According to a study released by Yale University, the hippocampus region of an infant’s brain is active by three months of age, recognizing and learning new patterns, based on testing using functional magnetic resonance imaging (fMRI).
As publicized in the journal Current Biology, the results of the Yale study may provide new clues pertaining to infantile amnesia.
The phenomenon known as infantile amnesia involves the inability of mature adults to retrieve certain episodic memories before the age of two to four.
In past studies, researchers implicated the hippocampus and its lack of development, as an explanation for the amnesic occurrences. But new research used fMRI tests to examine the activity of the hippocampus of 17 infants during 3 months of age to two years old.
“What might be happening is that as a baby gains experience in the world, their brain searches for general patterns that help them understand and predict the surrounding environment.

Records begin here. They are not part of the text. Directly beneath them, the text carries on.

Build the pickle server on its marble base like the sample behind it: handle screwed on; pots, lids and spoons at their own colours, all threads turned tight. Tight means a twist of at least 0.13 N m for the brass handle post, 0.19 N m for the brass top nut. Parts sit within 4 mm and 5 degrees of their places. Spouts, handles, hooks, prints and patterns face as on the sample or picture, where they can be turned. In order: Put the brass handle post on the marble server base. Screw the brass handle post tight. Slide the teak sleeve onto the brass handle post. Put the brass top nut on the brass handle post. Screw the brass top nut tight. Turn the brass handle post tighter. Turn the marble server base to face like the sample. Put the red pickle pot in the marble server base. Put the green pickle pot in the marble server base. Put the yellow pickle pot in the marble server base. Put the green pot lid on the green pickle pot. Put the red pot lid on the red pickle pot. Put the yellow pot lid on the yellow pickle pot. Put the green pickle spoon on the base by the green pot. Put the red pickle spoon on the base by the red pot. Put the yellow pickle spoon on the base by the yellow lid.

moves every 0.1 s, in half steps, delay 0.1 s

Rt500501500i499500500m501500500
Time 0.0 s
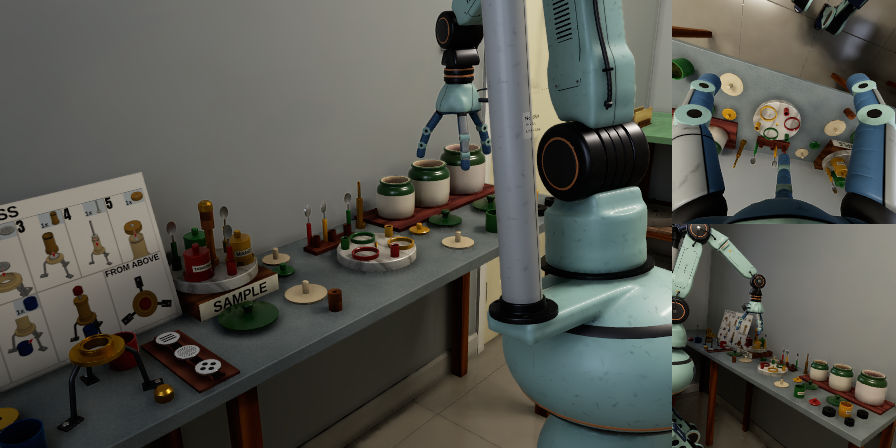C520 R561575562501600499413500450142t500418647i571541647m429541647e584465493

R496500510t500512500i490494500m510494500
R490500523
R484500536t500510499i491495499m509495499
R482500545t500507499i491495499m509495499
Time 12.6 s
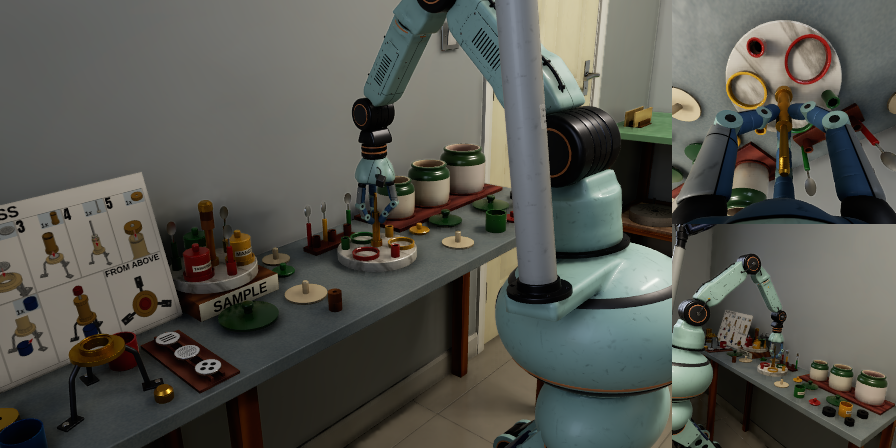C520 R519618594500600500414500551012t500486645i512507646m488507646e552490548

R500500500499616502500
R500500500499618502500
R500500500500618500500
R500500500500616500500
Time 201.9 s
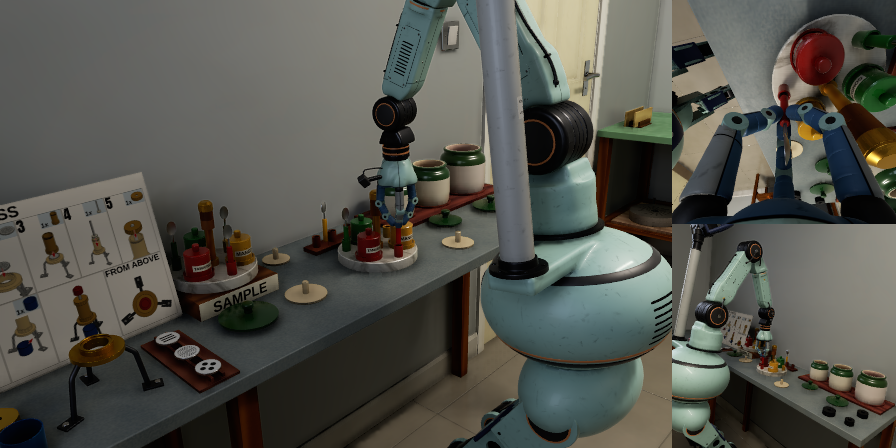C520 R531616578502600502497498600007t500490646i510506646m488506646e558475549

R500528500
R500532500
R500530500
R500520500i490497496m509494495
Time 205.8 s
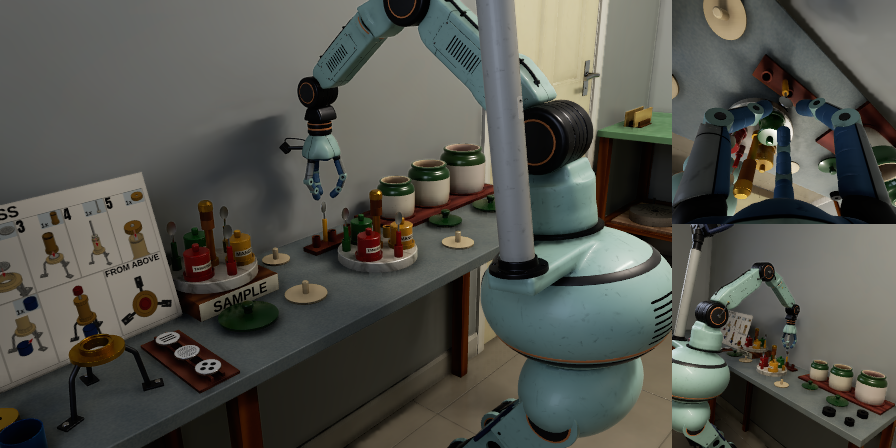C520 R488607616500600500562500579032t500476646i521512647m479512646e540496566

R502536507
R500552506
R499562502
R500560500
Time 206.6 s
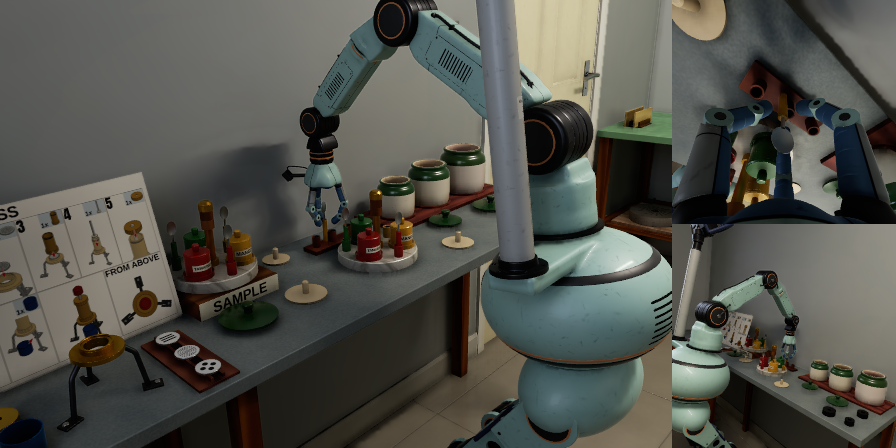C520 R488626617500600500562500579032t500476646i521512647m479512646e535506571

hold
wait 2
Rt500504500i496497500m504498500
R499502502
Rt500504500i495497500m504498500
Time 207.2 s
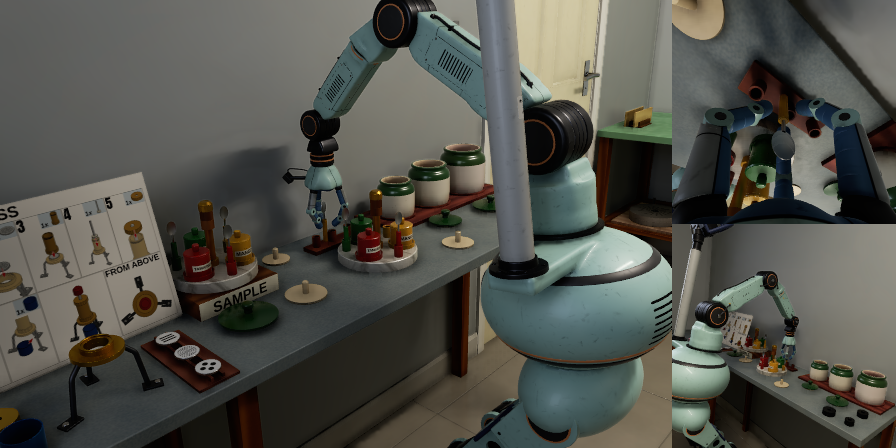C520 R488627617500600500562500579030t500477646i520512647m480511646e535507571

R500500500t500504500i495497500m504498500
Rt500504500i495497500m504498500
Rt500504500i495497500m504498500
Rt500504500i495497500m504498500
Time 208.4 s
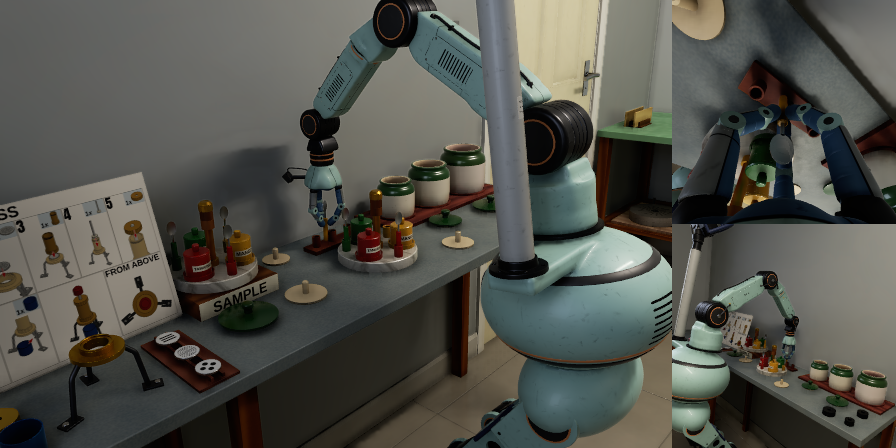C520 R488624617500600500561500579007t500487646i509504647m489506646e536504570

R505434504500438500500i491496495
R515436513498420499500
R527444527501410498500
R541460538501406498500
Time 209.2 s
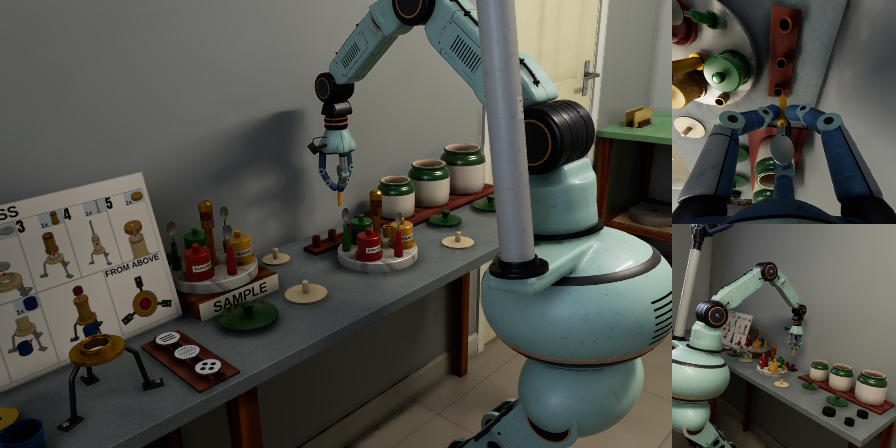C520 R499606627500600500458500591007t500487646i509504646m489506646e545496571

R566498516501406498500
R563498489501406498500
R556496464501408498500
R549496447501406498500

This happens even though the brain is not equipped to permanently store each individual experience about a specific moment in space and time – the hallmark of episodic memory that is also lost in adult amnesia,” a co-author of the study explained in a news release.
“The strategy makes sense because learning general knowledge — such as patterns of sounds that make up the words in a language — may be more important to a baby than remembering specific details, such as a single incident in which a particular word was uttered.”
Based on the authors of the study, the size of the hippocampus grows substantially within the first two years of life, allowing for intricate connections needed for the brain to store episodic memories.
All in all, the findings inch researchers closer to fully understanding the origination of infantile amnesia.